BEIJING — Wary of exposing China's flaws to the news media's glare before next year's Olympic Games, authorities are cracking down on groups that help AIDS victims and orphans, shuttering their offices and banning meetings and other gatherings.

In one case, an activist in Henan province, where the nation's AIDS crisis hit early, said police ordered him out of his office on Thursday and suggested that he flee the area for his own safety. Six other volunteers in the group were detained.

"They said our organization was illegal and our activities were illegal," said Zhu Zhaowu of the China Orchid AIDS Project's office in Kaifeng in central Henan province.

Police in the same city barred a conference for AIDS activists that had been scheduled for Aug. 19-20 by another nonprofit group known as Grassroots.

Police pulled the plug earlier this month on two other AIDS conferences in the southern city of Guangzhou — one that was to bring legal scholars from three continents and another at Sun Yatsen University.

The repression perplexes foreign experts seeking to help China grapple with the rising challenges of combating HIV infection.

"Nothing about it makes any sense," said Meg Davis, director of Asia Catalyst, a New York-based group and co-sponsor of the canceled Guangzhou legal conference.

"China is at a crossroads both in terms of its fight against AIDS and its very new and fragile civil society," Davis said.

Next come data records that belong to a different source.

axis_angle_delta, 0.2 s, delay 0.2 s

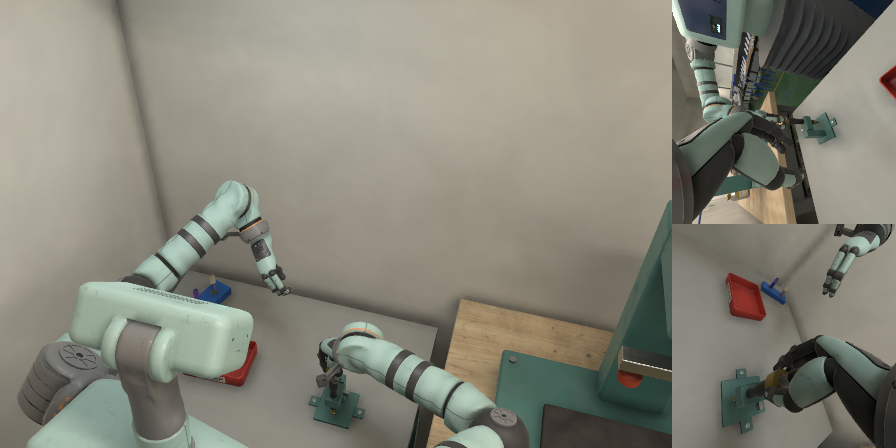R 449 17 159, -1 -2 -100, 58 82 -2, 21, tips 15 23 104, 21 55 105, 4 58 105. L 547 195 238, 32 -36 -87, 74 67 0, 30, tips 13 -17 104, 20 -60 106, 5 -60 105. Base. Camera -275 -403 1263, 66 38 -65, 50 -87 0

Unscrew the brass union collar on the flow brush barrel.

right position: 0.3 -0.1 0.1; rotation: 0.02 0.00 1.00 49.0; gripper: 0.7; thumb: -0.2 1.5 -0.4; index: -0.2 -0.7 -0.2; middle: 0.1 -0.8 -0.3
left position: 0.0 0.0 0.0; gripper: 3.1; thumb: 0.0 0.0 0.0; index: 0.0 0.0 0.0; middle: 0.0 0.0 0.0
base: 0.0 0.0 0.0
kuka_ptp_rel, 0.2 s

Some domestic activists said China's leaders are clamping down because they worry that international media attention in the run-up to next summer's Olympic Games will focus on aspects of China that leaders find embarrassing.

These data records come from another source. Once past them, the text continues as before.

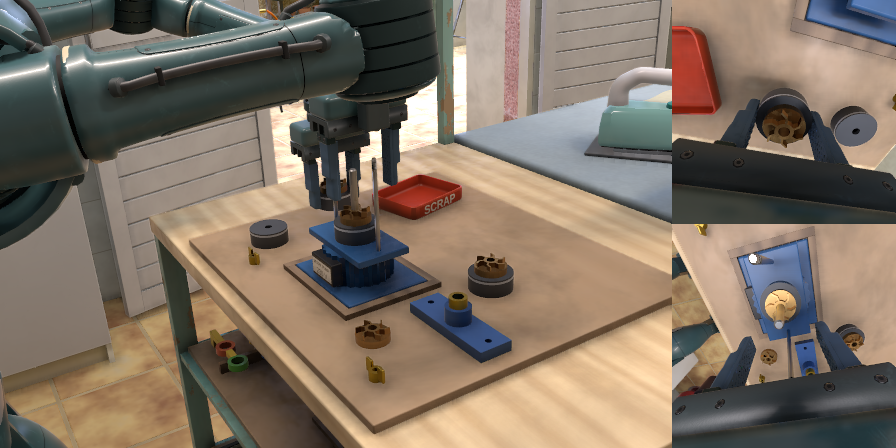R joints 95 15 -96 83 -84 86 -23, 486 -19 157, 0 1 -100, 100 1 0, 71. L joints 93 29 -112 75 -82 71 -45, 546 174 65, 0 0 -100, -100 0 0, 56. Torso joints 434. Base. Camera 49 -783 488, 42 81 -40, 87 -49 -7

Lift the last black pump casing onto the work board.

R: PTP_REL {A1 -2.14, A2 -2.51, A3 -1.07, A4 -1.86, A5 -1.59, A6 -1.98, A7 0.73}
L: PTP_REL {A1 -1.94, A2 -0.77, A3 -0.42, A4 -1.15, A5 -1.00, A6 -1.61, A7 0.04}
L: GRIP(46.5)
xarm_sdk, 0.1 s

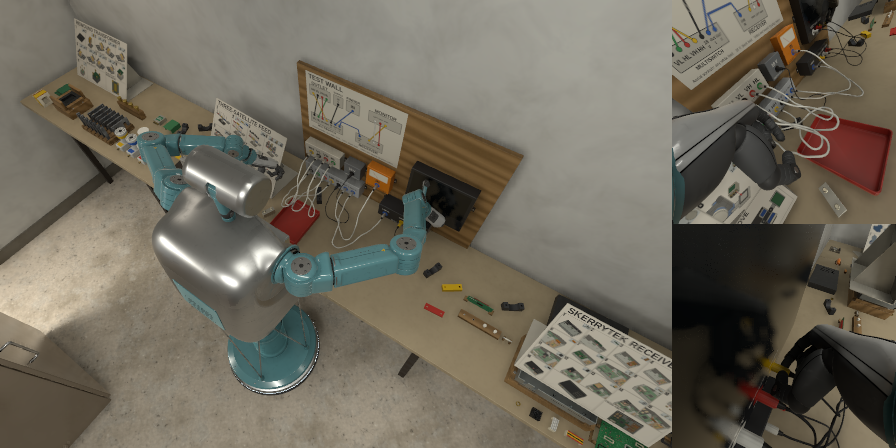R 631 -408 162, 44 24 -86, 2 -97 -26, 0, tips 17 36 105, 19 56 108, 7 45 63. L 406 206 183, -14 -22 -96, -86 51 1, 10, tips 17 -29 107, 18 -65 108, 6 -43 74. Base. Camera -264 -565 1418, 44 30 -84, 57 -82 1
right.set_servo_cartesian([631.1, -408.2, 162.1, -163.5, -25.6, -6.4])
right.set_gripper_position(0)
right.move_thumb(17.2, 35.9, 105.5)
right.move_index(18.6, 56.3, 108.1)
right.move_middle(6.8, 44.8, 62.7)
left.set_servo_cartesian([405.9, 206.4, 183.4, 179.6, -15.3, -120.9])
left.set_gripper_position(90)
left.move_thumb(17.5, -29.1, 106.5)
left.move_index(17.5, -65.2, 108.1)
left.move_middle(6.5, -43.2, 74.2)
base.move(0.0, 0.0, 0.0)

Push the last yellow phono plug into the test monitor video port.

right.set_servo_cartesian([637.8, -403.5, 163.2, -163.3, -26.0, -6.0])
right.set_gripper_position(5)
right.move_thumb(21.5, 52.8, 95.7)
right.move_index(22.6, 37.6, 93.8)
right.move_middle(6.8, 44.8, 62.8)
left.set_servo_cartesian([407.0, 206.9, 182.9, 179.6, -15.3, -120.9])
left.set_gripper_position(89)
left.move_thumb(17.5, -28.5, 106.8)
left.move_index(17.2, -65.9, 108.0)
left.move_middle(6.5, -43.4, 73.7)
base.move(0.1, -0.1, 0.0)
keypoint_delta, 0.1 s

"They hope that there will be no unharmonious voices during the Olympics period," said Hu Jia, an activist and co-founder of a nonprofit Beijing AIDS group.

Legal experts said the crackdown could backfire on China's efforts to combat HIV infection.

"If you suppress human rights, what happens is that people vulnerable to HIV are scared to be tested or seek treatment," said Mark Heywood, founder of South Africa's AIDS Law project and chairman of the UNAIDS human rights reference group, a body offering advice on the global epidemic.

Heywood, who was to attend the Aug. 3-4 Guangzhou conference, said China "is getting away with paying lip service to how we should deal with AIDS, but on the ground it is doing something completely different."

China appears to have averted the large-scale AIDS epidemic that has hit Thailand and parts of Sub-Saharan Africa. Official statistics say the nation of 1.3 billion people has 650,000 people infected with the virus.

The virus has primarily hit drug users, sex workers, ethnic minorities and migrant workers. Henan province in central China became a hotspot in the 1990s when brokers known as "blood heads" paid farmers for blood and plasma, which they sold to unsanitary, often state-run, clinics and hospitals.

A July 24 report on AIDS in China from the Center for Strategic and International Studies, a think tank in Washington, D.C., suggested "that the disease may be moving toward a more generalized epidemic in China," despite official reports that it's under control.

A leading AIDS activist, Li Dan, a former graduate student in astrophysics, said he believes a spate of recent critical reports from global human and civil rights groups hammering China on its poor record — timed to snare headlines to coincide with the yearlong countdown to the Olympics — has provoked the government backlash.

"They are trying to leverage the Olympics as a tool to push the Chinese government," Li said, adding that he hopes foreign groups "back off a little bit" so that repression against weak domestic groups will abate.

(McClatchy Newspapers special correspondent Hua Ting contributed to this report.)